The City that Forgot

Prompt: By noon, the flowers had reached her knees. Written 9 July 2020

Everyone is warned to avoid the attention of the Fair Folk. They are volatile, fickle, and nigh impossible to understand. And they don’t like being seen without permission. If you are born with the Sight, you must live carefully or risk being blinded. Only fools and heroes seek to gain the Sight, risking far more than their eyes in the process.
Women and children are especially at risk of being taken, and are thus usually kept within the town or otherwise escorted and protected.
But these are rules long forgotten in the town where our tale is set. The town has sprawled into a city, and is surrounded not by the forest home of the Folk, but by wide, open meadows on which one can see for miles. Those who remember believe themselves safe here. They are wrong.
It is now that I direct your attention to a girl of no consequence. Her name is not ours to know, nor her age, nor her family status. She leaves the city at midmorning, unchaperoned, and with little more than a basket for picking flowers and herbs. The sky is clear, the sun is bright, and the morning dew has dried. These are not unusual details. In fact, this is not an unusual journey in any aspect save one.
Our Girl of No Consequence has been instructed many times to travel as far as necessary to gather the proper specimens. Today, though, she finds they are harder to find. By the time she finds her elusive quarry, she has left the city so far behind she can hardly see it on the horizon. She does not note this, or fear it, as she has not learned to do so. She also does not note the gathering mists that pull at her steps, or the stalks that follow her path as they would the sun’s.
The flowers reach for her, gradually, and this she almost sees, but decides it must be a trick of the light.
When the pipe’s music bounces softly along the wind, she hums over it without a thought.
By noon, the flowers had reached her knees, and she struggles to pull free of their grasp.
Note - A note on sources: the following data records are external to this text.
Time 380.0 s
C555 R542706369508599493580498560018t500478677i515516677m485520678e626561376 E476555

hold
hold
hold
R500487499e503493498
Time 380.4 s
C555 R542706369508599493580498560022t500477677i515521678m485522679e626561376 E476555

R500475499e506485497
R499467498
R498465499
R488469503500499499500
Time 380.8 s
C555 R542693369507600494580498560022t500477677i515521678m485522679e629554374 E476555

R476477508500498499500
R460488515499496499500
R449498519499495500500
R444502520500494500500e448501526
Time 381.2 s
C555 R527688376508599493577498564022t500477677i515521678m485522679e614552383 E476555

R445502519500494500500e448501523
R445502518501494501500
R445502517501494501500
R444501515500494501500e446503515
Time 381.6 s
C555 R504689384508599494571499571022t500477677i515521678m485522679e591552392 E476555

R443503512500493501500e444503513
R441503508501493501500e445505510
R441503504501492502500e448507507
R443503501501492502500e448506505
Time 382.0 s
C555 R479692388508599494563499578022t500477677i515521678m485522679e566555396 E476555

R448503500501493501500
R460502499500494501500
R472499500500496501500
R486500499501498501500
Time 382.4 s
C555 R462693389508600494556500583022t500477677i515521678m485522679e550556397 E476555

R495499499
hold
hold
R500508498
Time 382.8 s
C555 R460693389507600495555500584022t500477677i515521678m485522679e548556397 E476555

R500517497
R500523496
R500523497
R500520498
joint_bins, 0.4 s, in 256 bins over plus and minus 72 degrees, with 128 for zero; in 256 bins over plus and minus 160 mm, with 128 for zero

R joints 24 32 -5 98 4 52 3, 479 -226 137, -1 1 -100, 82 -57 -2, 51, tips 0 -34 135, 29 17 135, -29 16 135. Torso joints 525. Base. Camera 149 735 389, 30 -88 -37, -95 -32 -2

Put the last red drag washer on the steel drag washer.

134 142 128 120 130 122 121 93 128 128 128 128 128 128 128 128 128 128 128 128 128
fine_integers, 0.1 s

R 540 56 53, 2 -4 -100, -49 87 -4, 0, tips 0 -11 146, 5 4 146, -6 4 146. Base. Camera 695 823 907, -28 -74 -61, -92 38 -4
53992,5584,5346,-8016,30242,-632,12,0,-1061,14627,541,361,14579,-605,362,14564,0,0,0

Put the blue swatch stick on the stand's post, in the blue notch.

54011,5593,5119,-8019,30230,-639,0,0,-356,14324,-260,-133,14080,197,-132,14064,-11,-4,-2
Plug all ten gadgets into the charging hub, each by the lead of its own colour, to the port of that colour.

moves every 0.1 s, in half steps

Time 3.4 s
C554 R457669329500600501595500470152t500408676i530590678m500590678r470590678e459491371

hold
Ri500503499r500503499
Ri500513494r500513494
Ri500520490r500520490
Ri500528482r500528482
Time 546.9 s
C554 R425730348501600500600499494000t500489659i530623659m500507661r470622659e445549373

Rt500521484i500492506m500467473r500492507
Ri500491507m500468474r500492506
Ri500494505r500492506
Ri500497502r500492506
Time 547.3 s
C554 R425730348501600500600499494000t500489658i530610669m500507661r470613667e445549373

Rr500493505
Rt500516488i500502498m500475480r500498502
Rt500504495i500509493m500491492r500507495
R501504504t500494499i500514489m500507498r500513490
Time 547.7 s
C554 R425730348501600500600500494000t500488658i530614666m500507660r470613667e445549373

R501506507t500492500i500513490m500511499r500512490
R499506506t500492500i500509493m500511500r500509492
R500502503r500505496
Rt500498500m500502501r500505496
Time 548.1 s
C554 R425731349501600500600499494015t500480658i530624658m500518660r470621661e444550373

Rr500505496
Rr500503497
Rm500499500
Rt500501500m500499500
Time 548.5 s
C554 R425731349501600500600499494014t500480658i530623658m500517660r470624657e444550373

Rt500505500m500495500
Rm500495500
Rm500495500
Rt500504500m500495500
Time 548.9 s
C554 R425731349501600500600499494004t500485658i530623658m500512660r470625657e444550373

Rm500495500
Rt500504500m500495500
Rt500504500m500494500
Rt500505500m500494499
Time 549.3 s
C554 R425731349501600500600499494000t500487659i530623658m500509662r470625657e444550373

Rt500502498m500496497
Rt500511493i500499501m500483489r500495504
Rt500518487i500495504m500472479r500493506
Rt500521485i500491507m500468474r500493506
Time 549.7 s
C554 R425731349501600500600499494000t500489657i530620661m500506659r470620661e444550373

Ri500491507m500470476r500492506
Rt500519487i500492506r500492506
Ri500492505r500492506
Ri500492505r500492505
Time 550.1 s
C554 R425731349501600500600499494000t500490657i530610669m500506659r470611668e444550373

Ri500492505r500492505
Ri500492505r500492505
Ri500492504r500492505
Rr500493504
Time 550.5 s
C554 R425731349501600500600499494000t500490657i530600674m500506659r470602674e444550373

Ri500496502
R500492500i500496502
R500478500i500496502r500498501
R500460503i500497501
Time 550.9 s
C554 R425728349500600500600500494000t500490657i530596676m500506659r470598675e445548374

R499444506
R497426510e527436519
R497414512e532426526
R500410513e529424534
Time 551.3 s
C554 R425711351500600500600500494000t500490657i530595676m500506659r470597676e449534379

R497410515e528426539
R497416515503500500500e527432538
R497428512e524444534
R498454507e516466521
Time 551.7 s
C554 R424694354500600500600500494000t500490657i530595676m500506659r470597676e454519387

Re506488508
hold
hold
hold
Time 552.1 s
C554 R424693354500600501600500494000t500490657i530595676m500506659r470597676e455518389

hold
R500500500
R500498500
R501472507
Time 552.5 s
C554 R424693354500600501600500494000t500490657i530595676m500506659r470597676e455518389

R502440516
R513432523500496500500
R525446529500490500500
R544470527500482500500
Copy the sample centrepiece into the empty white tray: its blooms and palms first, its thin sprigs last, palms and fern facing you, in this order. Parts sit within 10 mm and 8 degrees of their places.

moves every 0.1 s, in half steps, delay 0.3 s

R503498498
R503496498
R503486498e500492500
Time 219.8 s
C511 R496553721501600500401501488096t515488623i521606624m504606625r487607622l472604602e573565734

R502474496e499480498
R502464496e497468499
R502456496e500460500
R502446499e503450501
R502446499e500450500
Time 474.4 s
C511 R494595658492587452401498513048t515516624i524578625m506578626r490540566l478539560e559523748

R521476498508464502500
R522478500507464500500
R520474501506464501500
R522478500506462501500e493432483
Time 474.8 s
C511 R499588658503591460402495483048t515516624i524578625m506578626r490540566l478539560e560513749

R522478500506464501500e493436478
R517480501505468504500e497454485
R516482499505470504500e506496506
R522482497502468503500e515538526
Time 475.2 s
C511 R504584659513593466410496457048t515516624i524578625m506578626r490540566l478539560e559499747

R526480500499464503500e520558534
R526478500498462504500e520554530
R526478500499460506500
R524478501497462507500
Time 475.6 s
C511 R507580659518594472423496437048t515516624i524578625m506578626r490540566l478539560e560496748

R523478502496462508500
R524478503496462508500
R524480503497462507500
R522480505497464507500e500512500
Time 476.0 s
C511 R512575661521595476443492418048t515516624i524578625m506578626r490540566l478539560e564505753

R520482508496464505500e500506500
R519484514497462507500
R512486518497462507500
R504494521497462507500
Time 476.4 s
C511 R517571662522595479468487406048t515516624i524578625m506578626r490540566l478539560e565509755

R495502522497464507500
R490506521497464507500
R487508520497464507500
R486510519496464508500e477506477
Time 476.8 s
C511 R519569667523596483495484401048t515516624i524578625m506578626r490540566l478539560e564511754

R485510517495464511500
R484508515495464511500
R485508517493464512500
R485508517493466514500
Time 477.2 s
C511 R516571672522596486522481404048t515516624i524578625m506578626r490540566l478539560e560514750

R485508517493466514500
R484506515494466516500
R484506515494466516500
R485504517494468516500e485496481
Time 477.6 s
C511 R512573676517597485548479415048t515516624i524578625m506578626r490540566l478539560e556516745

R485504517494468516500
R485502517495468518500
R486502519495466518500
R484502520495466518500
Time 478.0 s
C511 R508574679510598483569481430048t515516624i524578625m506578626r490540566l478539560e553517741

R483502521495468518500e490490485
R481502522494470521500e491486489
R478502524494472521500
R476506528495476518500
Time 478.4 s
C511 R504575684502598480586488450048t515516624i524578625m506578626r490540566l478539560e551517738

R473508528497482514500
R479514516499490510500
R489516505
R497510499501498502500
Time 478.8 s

She sees, all at once, what she had not cared to notice before, and the pipe’s tune grows frantic. Her heart speeds its tempo to match and she tries to pull free still. She is held fast by mist and magic.
When a figure appears on the horizon, she calls out, not seeing he had come from the opposite direction of the city she once called home.
He gets closer, and now she can see the pipes pressed to his lips and he smiles. Everything in her shrinks back from his pointy smile even as she is pulled toward the music. His stride is steady, even, and slow, yet he reaches her in only a moment, warping space and time to turn miles into steps.
She trembles as he reaches her, so close his pipes nearly touch her chin. The flowers loose their grip, but the music holds her fast. His playing jumps and spirals, rises and falls like the breath of a living thing. Her mind fogs and spins.
He is handsome, she sees. His teeth are not monstrous but beautiful. His hair is light and airy like soft down feathers, and she longs to run her fingers through it. His eyes are the color of the meadow she stands in, and they are beautiful. She reaches her arms out to embrace him.
As I said before, this girl is of no import. Her name is not remembered, nor her family.
And so, being a Girl of No Consequence, there is no prince or knight or sorcerer to ride in from the horizon and save her as the beautiful stranger sinks his sharp teeth into her neck and feeds until he is sated. What is left of her he gives to the flowers for their aid, and he leaves to tell his brethren of the city that Forgot. For those who are not armed with the rules are easy prey.